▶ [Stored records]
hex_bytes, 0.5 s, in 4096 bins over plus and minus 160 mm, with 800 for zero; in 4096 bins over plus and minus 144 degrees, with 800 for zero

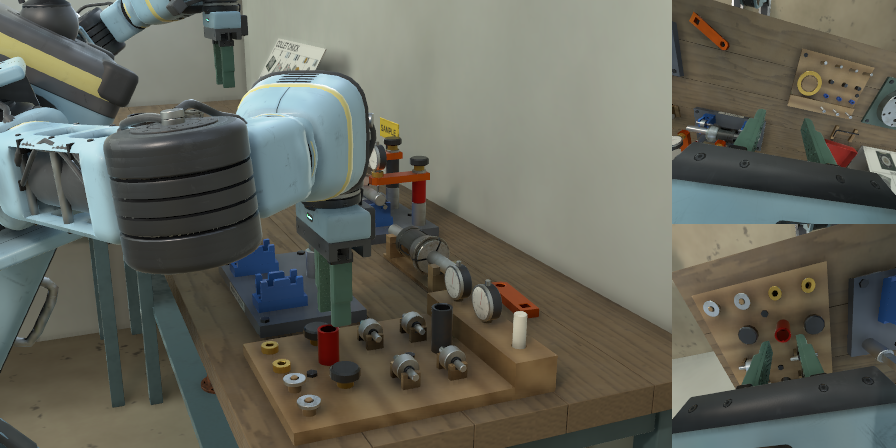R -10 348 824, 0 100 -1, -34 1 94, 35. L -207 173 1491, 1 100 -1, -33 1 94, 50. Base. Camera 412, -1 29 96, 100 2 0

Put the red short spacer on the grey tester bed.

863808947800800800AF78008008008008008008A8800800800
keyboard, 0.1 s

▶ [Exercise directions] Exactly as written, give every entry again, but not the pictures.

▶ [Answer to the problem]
hex_bytes, 0.5 s, in 4096 bins over plus and minus 160 mm, with 800 for zero; in 4096 bins over plus and minus 144 degrees, with 800 for zero

R -10 348 824, 0 100 -1, -34 1 94, 35. L -207 173 1491, 1 100 -1, -33 1 94, 50. Base. Camera 412, -1 29 96, 100 2 0

Put the red short spacer on the grey tester bed.

863808947800800800AF78008008008008008008A8800800800
keyboard, 0.1 s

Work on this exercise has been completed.